В 70—80-е годы Гончаров, не чувствуя сил для реализации замысла четвертого романа, «захватывающего и современную жизнь», обращается к жанру очерка и мемуаров.

Гончаров считал роман жанром, который занял ведущее место в современном обществе, с его «скрытым механизмом», «тайными пружинами», господствующей прозаичностью. В этих суждениях Гончаров опирался на Белинского.

Мысль о прозаичности современного писателю мира раскрывается уже в заглавии первого гончаровского романа: история обыкновенная, а не героическая, не высокая. Гончаров чутко улавливает всемирно-исторический по своему масштабу процесс смены патриархально-феодального уклада и строя жизни с его узкими, но непосредственно-личными общественными связями (отсюда и известная «поэзия», человечность прежнего бытия) укладом качественно иным (объективно — буржуазным), отмеченным широтой, но безличностью, опосредованностью (товаром, деньгами) человеческих отношений, их с традиционной точки зрения антипоэтичностью.

В «Обыкновенной истории» этот момент схвачен в самой экспозиции.
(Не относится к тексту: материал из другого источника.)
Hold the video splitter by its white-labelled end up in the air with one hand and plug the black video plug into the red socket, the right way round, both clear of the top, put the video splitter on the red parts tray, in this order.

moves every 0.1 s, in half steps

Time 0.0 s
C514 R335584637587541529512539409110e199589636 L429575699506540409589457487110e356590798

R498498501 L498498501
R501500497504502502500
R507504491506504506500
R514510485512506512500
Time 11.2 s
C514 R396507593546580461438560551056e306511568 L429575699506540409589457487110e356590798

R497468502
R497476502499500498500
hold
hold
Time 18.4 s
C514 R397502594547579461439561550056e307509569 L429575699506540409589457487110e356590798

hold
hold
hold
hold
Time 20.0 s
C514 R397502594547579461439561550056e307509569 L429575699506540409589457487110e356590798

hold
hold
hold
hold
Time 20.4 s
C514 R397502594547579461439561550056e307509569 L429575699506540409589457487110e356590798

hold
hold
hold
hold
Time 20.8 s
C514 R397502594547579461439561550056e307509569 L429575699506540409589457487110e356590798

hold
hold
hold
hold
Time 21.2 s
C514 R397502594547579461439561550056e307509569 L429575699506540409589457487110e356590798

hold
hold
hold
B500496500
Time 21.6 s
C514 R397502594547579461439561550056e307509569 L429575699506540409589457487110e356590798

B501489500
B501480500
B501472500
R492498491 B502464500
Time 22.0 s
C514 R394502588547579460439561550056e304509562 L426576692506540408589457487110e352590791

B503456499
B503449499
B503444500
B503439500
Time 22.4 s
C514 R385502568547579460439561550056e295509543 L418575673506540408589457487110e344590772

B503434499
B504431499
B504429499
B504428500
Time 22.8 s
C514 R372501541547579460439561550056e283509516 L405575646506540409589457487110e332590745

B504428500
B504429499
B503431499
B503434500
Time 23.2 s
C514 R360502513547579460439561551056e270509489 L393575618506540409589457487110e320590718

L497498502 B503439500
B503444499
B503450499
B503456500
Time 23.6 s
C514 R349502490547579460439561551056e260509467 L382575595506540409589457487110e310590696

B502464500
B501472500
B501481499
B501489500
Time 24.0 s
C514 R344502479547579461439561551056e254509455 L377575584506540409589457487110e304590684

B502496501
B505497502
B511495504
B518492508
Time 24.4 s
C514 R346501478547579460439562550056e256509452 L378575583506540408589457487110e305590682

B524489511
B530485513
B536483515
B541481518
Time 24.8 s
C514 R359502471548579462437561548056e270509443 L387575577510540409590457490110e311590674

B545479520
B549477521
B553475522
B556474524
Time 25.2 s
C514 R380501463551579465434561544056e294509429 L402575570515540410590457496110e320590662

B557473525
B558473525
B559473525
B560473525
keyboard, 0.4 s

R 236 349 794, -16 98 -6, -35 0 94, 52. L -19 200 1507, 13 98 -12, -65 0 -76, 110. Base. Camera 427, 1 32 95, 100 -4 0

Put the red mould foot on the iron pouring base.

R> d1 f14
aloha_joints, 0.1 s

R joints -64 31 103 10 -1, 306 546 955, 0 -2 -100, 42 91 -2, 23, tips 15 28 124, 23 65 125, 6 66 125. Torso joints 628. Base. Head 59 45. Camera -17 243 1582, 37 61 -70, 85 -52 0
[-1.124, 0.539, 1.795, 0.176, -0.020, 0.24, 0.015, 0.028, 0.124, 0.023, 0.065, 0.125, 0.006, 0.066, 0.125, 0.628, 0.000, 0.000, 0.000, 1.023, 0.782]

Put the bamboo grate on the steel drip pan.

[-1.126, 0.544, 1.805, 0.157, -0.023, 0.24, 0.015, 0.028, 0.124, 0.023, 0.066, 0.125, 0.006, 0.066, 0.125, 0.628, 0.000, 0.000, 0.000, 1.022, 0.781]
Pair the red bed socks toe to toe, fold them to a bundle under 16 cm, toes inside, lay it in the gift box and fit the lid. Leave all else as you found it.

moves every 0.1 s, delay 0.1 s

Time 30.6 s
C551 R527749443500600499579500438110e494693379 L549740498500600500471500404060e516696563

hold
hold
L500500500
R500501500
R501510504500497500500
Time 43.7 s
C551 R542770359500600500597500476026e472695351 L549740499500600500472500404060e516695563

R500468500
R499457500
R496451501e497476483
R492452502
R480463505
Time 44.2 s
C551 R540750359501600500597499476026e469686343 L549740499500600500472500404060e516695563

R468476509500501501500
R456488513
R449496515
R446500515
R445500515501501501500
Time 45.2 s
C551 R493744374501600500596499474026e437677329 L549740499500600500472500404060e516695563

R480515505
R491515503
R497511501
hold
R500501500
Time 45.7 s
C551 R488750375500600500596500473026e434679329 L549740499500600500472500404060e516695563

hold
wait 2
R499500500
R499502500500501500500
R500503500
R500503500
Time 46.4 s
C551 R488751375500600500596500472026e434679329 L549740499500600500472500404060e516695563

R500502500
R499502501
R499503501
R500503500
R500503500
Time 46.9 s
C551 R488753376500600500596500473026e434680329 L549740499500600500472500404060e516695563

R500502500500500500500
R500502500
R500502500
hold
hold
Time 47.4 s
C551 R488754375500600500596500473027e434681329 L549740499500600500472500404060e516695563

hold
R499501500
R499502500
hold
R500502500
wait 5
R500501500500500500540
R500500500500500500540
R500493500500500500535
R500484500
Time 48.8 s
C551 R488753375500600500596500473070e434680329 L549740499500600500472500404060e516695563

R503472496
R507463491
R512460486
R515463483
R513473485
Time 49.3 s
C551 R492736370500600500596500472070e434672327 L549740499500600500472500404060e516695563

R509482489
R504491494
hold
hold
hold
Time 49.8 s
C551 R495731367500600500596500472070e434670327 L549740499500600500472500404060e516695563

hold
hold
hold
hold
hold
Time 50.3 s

С молодым представителем патриархального уголка (поместье Грачи), выпускником университета Александром Адуевым читатель знакомится в тот переломный для него день, когда герою «стал тесен домашний мир»: его неодолимо «манило вдаль», в жизнь «нового мира». «Он принадлежал двум эпохам», — сказано о слуге Обломова Захаре («Обломов»), и это с полным основанием можно отнести к самому Илье Ильичу, живущему уже в Петербурге, но духовно не порвавшему и с патриархальной Обломовкой. Героем переходного времени задуман романистом и художник Райский — центральный персонаж «Обрыва».

Современники перевала истории, герои Гончарова и сам художник объективно поставлены либо перед выбором между старым и новым укладами, либо перед поиском еще неясной и трудноуловимой будущей «нормы», идеала взаимоотношений личности с обществом, общежития, в равной мере отвечающего как прозаическому складу новой действительности, так и лучшим, вечным потребностям индивида. Если некоторые герои Гончарова (Петр и Александр Адуевы, Обломов в конечном счете) не идут далее простого выбора, то сам романист свою задачу видит в отыскании и художественном воплощении новой поэзии, нового нравственно-эстетического идеала и положительного героя, по-своему отвечая на кардинальный вопрос современности: как жить, что делать?